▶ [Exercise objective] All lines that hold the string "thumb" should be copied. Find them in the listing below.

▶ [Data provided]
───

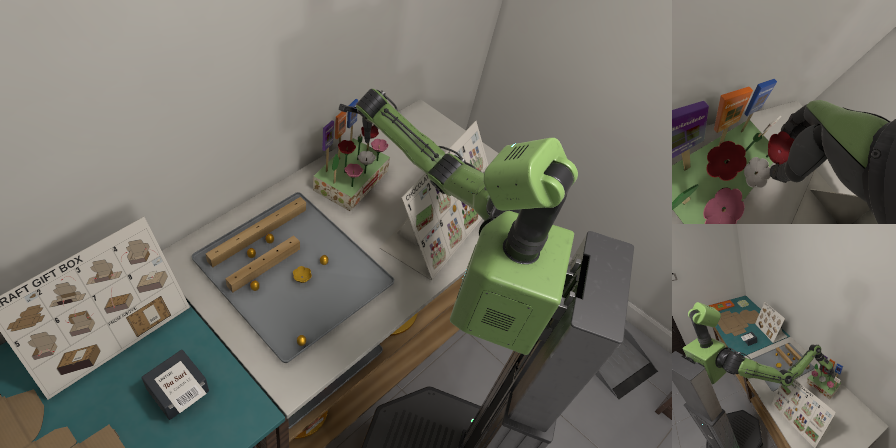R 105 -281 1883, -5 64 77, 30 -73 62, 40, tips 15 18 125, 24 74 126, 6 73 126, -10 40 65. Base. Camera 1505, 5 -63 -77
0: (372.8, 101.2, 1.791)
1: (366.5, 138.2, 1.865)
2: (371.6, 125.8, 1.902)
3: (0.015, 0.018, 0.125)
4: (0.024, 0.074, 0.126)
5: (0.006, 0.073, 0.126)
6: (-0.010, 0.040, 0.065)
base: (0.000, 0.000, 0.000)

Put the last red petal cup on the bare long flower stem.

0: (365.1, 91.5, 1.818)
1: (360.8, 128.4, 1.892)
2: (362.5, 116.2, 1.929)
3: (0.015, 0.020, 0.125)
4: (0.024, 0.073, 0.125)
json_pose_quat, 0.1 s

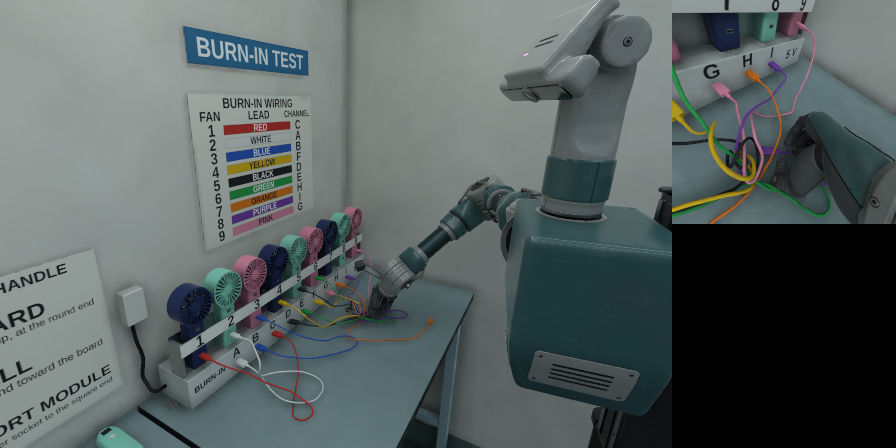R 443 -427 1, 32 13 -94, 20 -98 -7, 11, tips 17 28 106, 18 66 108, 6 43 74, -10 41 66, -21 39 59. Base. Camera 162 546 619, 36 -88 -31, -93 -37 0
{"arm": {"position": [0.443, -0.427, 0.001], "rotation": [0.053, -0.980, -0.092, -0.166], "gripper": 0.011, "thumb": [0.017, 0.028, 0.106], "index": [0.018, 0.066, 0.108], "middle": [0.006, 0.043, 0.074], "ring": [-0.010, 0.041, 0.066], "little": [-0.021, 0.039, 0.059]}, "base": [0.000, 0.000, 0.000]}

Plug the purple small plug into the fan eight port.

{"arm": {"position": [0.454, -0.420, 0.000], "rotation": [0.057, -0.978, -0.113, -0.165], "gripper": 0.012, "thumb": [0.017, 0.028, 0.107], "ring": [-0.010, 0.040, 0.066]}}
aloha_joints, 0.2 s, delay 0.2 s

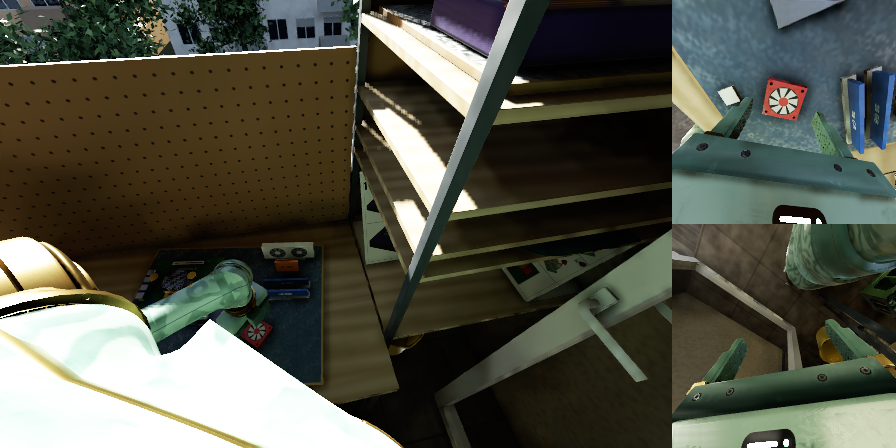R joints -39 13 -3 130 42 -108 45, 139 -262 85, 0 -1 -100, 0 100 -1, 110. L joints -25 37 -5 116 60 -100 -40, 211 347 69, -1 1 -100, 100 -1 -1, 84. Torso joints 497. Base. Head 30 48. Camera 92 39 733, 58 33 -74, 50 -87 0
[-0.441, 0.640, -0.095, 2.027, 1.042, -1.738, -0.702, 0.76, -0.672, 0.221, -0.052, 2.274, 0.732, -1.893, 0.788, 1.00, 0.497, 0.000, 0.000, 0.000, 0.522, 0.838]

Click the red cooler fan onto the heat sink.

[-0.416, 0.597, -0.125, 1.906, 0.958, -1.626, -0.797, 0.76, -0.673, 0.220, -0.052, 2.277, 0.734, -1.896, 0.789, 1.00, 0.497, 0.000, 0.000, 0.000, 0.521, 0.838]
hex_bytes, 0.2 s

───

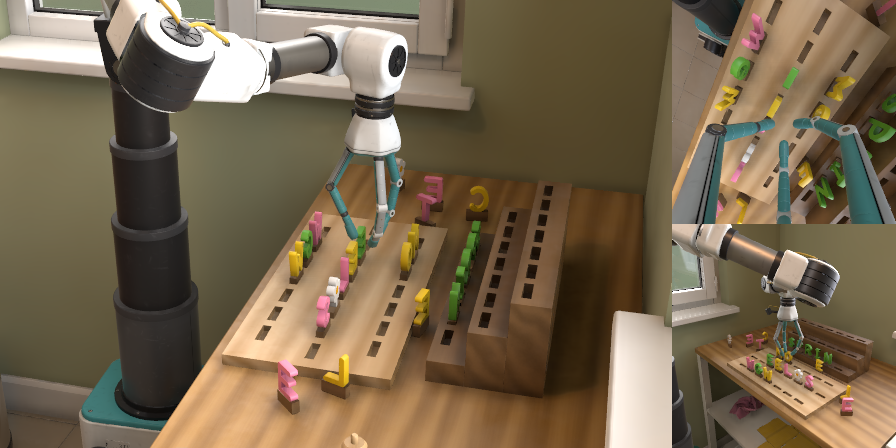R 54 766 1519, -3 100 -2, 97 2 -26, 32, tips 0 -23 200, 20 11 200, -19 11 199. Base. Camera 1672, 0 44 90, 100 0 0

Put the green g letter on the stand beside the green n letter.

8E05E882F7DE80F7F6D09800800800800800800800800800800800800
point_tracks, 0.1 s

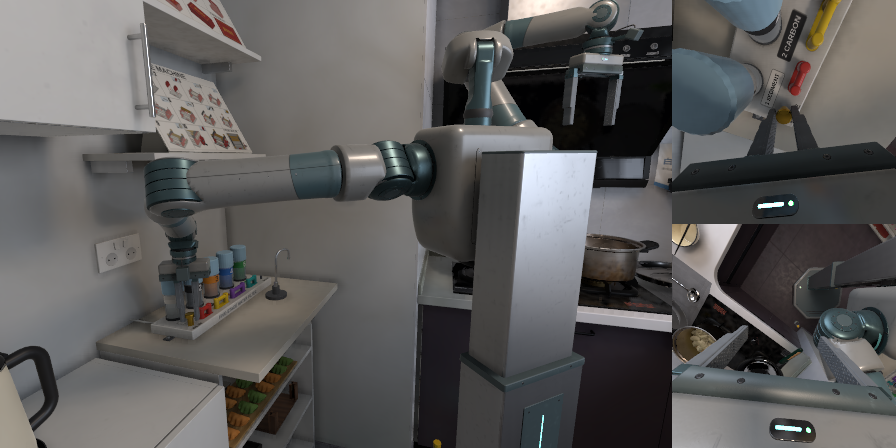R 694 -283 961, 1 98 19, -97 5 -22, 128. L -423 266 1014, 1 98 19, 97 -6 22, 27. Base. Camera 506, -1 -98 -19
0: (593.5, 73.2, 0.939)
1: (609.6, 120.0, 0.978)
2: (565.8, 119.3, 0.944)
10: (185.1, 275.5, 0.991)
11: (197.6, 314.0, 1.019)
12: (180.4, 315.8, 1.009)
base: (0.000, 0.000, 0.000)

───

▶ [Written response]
{"arm": {"position": [0.443, -0.427, 0.001], "rotation": [0.053, -0.980, -0.092, -0.166], "gripper": 0.011, "thumb": [0.017, 0.028, 0.106], "index": [0.018, 0.066, 0.108], "middle": [0.006, 0.043, 0.074], "ring": [-0.010, 0.041, 0.066], "little": [-0.021, 0.039, 0.059]}, "base": [0.000, 0.000, 0.000]}
{"arm": {"position": [0.454, -0.420, 0.000], "rotation": [0.057, -0.978, -0.113, -0.165], "gripper": 0.012, "thumb": [0.017, 0.028, 0.107], "ring": [-0.010, 0.040, 0.066]}}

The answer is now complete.